Æladin – Sail into the Sun
Similar artists: Nick Hakim, M. Ward, oso leone, Michael Nau, Patrick Watson
Genre: Lo-fi Rock, Psychedelic-rock
Maybe we’re all just too busy trying to make sense of things. Maybe we’re just wasting our time, and its affecting our work. The artistic professions are some of the most affected by this trend toward realism and careful analysis. After all, why should anything make sense and why should we expect a pop song or a Hollywood movie to reveal the truth to us.
The artists truly making a dent nowadays are the ones who have stopped reporting the news. Joe Strummer was right, but a new Joe Strummer isn’t needed right now. He wouldn’t get much coverage anyway. He’d get canceled, have to move to a motorhome outside of London, and we, his fans, would end up feeling guilty for his terrible fortune.
Nah, the world can’t be figured out, but it can be broken down into little pieces and reassembled until it takes a shape that we can live with.

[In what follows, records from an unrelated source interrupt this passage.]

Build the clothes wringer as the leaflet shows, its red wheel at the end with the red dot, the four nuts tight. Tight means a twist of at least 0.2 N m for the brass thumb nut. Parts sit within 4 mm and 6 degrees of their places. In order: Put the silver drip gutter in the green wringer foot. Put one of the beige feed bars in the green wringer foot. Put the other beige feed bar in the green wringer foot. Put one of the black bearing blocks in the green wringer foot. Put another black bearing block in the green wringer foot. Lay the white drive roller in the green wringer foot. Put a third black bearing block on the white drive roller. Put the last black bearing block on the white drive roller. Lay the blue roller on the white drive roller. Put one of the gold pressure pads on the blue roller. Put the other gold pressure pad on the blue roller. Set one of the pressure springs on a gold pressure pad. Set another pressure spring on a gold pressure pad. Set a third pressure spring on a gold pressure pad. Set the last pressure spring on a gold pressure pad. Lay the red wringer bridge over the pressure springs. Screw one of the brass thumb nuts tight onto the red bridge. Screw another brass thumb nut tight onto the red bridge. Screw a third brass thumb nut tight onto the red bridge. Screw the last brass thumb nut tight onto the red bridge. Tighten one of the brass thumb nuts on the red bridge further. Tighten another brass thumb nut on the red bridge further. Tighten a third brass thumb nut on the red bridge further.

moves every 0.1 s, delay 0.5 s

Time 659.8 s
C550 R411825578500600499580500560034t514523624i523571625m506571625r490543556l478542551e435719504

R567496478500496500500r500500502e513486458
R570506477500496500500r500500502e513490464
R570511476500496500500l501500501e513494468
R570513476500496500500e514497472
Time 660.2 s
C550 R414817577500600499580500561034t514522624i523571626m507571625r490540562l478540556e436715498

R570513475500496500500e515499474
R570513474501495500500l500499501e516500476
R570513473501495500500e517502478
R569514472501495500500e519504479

This is what modern psych-rock artist Æladin does with “Sail into the Sun.” It can provide as much information as a laboratory experiment, or it can be just another attempt of many. It doesn’t much matter. Æladin makes music about living, not about wishing to start living.
New Age Healers – The Spin Out
It’s no wonder that rock stars turn out to be terrible dictators. What some of them receive through their work is an immense amount of power that no person wielding a six-string ought to ever have to manage. Yes, they just climb on a stage and sing their songs. But the best of them make you witness them perform in exactly the way that they want to be seen.
Of course, it doesn’t just happen without any effort at all. Not everyone’s cut out to be a rockstar or a dictator. The ones who manage have a knack for making their music sound like an accompaniment to the greatest storms hidden inside of your soul. They make you feel as if by listening to it, you have joined something greater than yourself. These songs create a great illusion.
New Age Healers’ “The Spin Out” sounds like a recording of a terrible naval disaster translated into the language of pop music. The greatest strength that song possesses is its knack for putting an exclamation point where it’s most needed. It makes this psych-shoegaze tune sound confrontational. And it forces you to look at it just as The Healers want you to. Starting a cult is next!